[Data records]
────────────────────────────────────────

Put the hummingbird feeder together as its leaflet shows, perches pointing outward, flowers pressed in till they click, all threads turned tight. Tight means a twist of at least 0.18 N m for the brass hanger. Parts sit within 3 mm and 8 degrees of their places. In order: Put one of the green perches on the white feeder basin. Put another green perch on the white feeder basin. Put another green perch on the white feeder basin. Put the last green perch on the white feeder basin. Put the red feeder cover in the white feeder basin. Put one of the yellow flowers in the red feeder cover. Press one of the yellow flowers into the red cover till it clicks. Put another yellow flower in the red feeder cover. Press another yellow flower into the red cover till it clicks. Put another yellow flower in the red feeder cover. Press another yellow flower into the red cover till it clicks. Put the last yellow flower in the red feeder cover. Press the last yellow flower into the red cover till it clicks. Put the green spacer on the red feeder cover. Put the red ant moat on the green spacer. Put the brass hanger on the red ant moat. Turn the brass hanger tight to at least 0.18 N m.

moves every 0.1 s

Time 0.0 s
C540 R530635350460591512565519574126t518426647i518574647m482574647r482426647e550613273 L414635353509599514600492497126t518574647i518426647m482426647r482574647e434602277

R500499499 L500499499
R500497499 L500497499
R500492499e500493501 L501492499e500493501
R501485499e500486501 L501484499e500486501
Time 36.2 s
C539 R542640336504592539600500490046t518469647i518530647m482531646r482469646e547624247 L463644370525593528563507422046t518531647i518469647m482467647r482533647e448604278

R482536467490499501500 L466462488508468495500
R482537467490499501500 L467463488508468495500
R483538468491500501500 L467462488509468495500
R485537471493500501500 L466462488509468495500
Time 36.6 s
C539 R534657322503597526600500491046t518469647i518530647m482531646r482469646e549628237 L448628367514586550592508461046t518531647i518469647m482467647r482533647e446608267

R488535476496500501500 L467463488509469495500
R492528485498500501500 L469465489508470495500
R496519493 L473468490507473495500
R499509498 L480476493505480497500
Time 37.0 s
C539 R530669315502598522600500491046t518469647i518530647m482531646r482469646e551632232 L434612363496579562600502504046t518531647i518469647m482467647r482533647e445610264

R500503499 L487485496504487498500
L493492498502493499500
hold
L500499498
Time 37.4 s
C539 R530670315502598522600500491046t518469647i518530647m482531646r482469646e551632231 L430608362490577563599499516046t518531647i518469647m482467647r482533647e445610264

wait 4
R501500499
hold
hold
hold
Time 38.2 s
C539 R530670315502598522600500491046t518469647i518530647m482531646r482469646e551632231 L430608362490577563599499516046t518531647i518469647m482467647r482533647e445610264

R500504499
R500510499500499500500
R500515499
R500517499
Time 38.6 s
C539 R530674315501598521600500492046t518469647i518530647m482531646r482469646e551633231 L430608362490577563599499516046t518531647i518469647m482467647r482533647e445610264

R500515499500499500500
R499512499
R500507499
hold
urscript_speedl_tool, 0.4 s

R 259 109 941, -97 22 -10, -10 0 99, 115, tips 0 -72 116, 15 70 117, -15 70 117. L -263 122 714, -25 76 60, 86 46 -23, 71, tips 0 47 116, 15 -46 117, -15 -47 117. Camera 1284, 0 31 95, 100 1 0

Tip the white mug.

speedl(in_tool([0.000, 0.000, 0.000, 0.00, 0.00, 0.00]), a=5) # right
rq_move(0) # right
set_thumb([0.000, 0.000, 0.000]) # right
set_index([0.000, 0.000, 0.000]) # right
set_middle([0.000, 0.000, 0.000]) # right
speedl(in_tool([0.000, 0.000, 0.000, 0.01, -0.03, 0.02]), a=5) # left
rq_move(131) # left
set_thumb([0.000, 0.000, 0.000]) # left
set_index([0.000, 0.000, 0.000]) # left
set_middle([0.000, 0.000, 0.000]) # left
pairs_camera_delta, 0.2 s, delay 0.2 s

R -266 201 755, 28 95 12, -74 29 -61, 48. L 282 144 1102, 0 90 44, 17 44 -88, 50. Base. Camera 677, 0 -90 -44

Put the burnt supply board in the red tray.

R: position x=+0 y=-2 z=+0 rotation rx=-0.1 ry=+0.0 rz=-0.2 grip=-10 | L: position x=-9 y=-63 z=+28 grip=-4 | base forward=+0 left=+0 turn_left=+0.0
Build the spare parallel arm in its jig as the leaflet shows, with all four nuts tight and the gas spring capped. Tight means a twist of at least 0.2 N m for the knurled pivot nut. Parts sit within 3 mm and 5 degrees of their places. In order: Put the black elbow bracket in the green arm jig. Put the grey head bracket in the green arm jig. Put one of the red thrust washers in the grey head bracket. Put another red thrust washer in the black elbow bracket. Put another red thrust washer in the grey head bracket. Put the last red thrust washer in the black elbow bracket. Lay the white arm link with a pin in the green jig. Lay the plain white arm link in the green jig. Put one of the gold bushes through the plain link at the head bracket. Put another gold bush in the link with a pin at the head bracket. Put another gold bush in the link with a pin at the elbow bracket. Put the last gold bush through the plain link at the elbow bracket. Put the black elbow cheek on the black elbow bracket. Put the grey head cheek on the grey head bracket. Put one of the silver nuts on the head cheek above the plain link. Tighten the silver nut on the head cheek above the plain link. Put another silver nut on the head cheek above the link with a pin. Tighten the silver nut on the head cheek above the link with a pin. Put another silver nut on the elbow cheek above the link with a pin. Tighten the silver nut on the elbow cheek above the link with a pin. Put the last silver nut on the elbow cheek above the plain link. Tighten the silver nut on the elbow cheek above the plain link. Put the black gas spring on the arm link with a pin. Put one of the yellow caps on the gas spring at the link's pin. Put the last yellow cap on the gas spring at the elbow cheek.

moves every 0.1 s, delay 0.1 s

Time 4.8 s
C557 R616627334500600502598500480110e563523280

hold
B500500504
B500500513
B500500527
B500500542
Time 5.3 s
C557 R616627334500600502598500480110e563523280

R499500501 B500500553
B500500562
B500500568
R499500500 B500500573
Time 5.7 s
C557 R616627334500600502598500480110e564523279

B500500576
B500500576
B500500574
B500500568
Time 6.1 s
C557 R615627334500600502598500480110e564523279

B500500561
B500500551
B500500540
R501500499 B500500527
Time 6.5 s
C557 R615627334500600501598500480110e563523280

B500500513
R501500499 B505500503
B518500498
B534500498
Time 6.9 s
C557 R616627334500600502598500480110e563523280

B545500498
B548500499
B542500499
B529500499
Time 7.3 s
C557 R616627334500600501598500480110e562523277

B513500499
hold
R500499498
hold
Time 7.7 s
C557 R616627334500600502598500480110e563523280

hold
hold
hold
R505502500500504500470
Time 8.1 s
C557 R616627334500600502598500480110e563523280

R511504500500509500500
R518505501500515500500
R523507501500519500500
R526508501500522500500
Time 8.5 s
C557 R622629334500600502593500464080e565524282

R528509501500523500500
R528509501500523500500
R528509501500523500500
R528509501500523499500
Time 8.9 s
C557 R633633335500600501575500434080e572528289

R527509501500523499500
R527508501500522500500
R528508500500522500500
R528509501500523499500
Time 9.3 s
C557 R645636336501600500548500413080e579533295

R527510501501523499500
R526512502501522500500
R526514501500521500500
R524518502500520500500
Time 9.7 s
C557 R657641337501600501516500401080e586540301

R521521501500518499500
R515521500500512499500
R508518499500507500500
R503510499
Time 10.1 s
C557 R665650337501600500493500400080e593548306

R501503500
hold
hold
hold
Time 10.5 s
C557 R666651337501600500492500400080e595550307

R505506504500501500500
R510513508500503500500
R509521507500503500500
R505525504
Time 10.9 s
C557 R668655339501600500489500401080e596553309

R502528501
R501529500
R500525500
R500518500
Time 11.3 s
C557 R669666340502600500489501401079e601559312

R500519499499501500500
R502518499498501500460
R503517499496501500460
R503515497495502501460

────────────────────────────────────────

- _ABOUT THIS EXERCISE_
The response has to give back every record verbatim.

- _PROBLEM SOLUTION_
Put the hummingbird feeder together as its leaflet shows, perches pointing outward, flowers pressed in till they click, all threads turned tight. Tight means a twist of at least 0.18 N m for the brass hanger. Parts sit within 3 mm and 8 degrees of their places. In order: Put one of the green perches on the white feeder basin. Put another green perch on the white feeder basin. Put another green perch on the white feeder basin. Put the last green perch on the white feeder basin. Put the red feeder cover in the white feeder basin. Put one of the yellow flowers in the red feeder cover. Press one of the yellow flowers into the red cover till it clicks. Put another yellow flower in the red feeder cover. Press another yellow flower into the red cover till it clicks. Put another yellow flower in the red feeder cover. Press another yellow flower into the red cover till it clicks. Put the last yellow flower in the red feeder cover. Press the last yellow flower into the red cover till it clicks. Put the green spacer on the red feeder cover. Put the red ant moat on the green spacer. Put the brass hanger on the red ant moat. Turn the brass hanger tight to at least 0.18 N m.

moves every 0.1 s

Time 0.0 s
C540 R530635350460591512565519574126t518426647i518574647m482574647r482426647e550613273 L414635353509599514600492497126t518574647i518426647m482426647r482574647e434602277

R500499499 L500499499
R500497499 L500497499
R500492499e500493501 L501492499e500493501
R501485499e500486501 L501484499e500486501
Time 36.2 s
C539 R542640336504592539600500490046t518469647i518530647m482531646r482469646e547624247 L463644370525593528563507422046t518531647i518469647m482467647r482533647e448604278

R482536467490499501500 L466462488508468495500
R482537467490499501500 L467463488508468495500
R483538468491500501500 L467462488509468495500
R485537471493500501500 L466462488509468495500
Time 36.6 s
C539 R534657322503597526600500491046t518469647i518530647m482531646r482469646e549628237 L448628367514586550592508461046t518531647i518469647m482467647r482533647e446608267

R488535476496500501500 L467463488509469495500
R492528485498500501500 L469465489508470495500
R496519493 L473468490507473495500
R499509498 L480476493505480497500
Time 37.0 s
C539 R530669315502598522600500491046t518469647i518530647m482531646r482469646e551632232 L434612363496579562600502504046t518531647i518469647m482467647r482533647e445610264

R500503499 L487485496504487498500
L493492498502493499500
hold
L500499498
Time 37.4 s
C539 R530670315502598522600500491046t518469647i518530647m482531646r482469646e551632231 L430608362490577563599499516046t518531647i518469647m482467647r482533647e445610264

wait 4
R501500499
hold
hold
hold
Time 38.2 s
C539 R530670315502598522600500491046t518469647i518530647m482531646r482469646e551632231 L430608362490577563599499516046t518531647i518469647m482467647r482533647e445610264

R500504499
R500510499500499500500
R500515499
R500517499
Time 38.6 s
C539 R530674315501598521600500492046t518469647i518530647m482531646r482469646e551633231 L430608362490577563599499516046t518531647i518469647m482467647r482533647e445610264

R500515499500499500500
R499512499
R500507499
hold
urscript_speedl_tool, 0.4 s

R 259 109 941, -97 22 -10, -10 0 99, 115, tips 0 -72 116, 15 70 117, -15 70 117. L -263 122 714, -25 76 60, 86 46 -23, 71, tips 0 47 116, 15 -46 117, -15 -47 117. Camera 1284, 0 31 95, 100 1 0

Tip the white mug.

speedl(in_tool([0.000, 0.000, 0.000, 0.00, 0.00, 0.00]), a=5) # right
rq_move(0) # right
set_thumb([0.000, 0.000, 0.000]) # right
set_index([0.000, 0.000, 0.000]) # right
set_middle([0.000, 0.000, 0.000]) # right
speedl(in_tool([0.000, 0.000, 0.000, 0.01, -0.03, 0.02]), a=5) # left
rq_move(131) # left
set_thumb([0.000, 0.000, 0.000]) # left
set_index([0.000, 0.000, 0.000]) # left
set_middle([0.000, 0.000, 0.000]) # left
pairs_camera_delta, 0.2 s, delay 0.2 s

R -266 201 755, 28 95 12, -74 29 -61, 48. L 282 144 1102, 0 90 44, 17 44 -88, 50. Base. Camera 677, 0 -90 -44

Put the burnt supply board in the red tray.

R: position x=+0 y=-2 z=+0 rotation rx=-0.1 ry=+0.0 rz=-0.2 grip=-10 | L: position x=-9 y=-63 z=+28 grip=-4 | base forward=+0 left=+0 turn_left=+0.0
Build the spare parallel arm in its jig as the leaflet shows, with all four nuts tight and the gas spring capped. Tight means a twist of at least 0.2 N m for the knurled pivot nut. Parts sit within 3 mm and 5 degrees of their places. In order: Put the black elbow bracket in the green arm jig. Put the grey head bracket in the green arm jig. Put one of the red thrust washers in the grey head bracket. Put another red thrust washer in the black elbow bracket. Put another red thrust washer in the grey head bracket. Put the last red thrust washer in the black elbow bracket. Lay the white arm link with a pin in the green jig. Lay the plain white arm link in the green jig. Put one of the gold bushes through the plain link at the head bracket. Put another gold bush in the link with a pin at the head bracket. Put another gold bush in the link with a pin at the elbow bracket. Put the last gold bush through the plain link at the elbow bracket. Put the black elbow cheek on the black elbow bracket. Put the grey head cheek on the grey head bracket. Put one of the silver nuts on the head cheek above the plain link. Tighten the silver nut on the head cheek above the plain link. Put another silver nut on the head cheek above the link with a pin. Tighten the silver nut on the head cheek above the link with a pin. Put another silver nut on the elbow cheek above the link with a pin. Tighten the silver nut on the elbow cheek above the link with a pin. Put the last silver nut on the elbow cheek above the plain link. Tighten the silver nut on the elbow cheek above the plain link. Put the black gas spring on the arm link with a pin. Put one of the yellow caps on the gas spring at the link's pin. Put the last yellow cap on the gas spring at the elbow cheek.

moves every 0.1 s, delay 0.1 s

Time 4.8 s
C557 R616627334500600502598500480110e563523280

hold
B500500504
B500500513
B500500527
B500500542
Time 5.3 s
C557 R616627334500600502598500480110e563523280

R499500501 B500500553
B500500562
B500500568
R499500500 B500500573
Time 5.7 s
C557 R616627334500600502598500480110e564523279

B500500576
B500500576
B500500574
B500500568
Time 6.1 s
C557 R615627334500600502598500480110e564523279

B500500561
B500500551
B500500540
R501500499 B500500527
Time 6.5 s
C557 R615627334500600501598500480110e563523280

B500500513
R501500499 B505500503
B518500498
B534500498
Time 6.9 s
C557 R616627334500600502598500480110e563523280

B545500498
B548500499
B542500499
B529500499
Time 7.3 s
C557 R616627334500600501598500480110e562523277

B513500499
hold
R500499498
hold
Time 7.7 s
C557 R616627334500600502598500480110e563523280

hold
hold
hold
R505502500500504500470
Time 8.1 s
C557 R616627334500600502598500480110e563523280

R511504500500509500500
R518505501500515500500
R523507501500519500500
R526508501500522500500
Time 8.5 s
C557 R622629334500600502593500464080e565524282

R528509501500523500500
R528509501500523500500
R528509501500523500500
R528509501500523499500
Time 8.9 s
C557 R633633335500600501575500434080e572528289

R527509501500523499500
R527508501500522500500
R528508500500522500500
R528509501500523499500
Time 9.3 s
C557 R645636336501600500548500413080e579533295

R527510501501523499500
R526512502501522500500
R526514501500521500500
R524518502500520500500
Time 9.7 s
C557 R657641337501600501516500401080e586540301

R521521501500518499500
R515521500500512499500
R508518499500507500500
R503510499
Time 10.1 s
C557 R665650337501600500493500400080e593548306

R501503500
hold
hold
hold
Time 10.5 s
C557 R666651337501600500492500400080e595550307

R505506504500501500500
R510513508500503500500
R509521507500503500500
R505525504
Time 10.9 s
C557 R668655339501600500489500401080e596553309

R502528501
R501529500
R500525500
R500518500
Time 11.3 s
C557 R669666340502600500489501401079e601559312

R500519499499501500500
R502518499498501500460
R503517499496501500460
R503515497495502501460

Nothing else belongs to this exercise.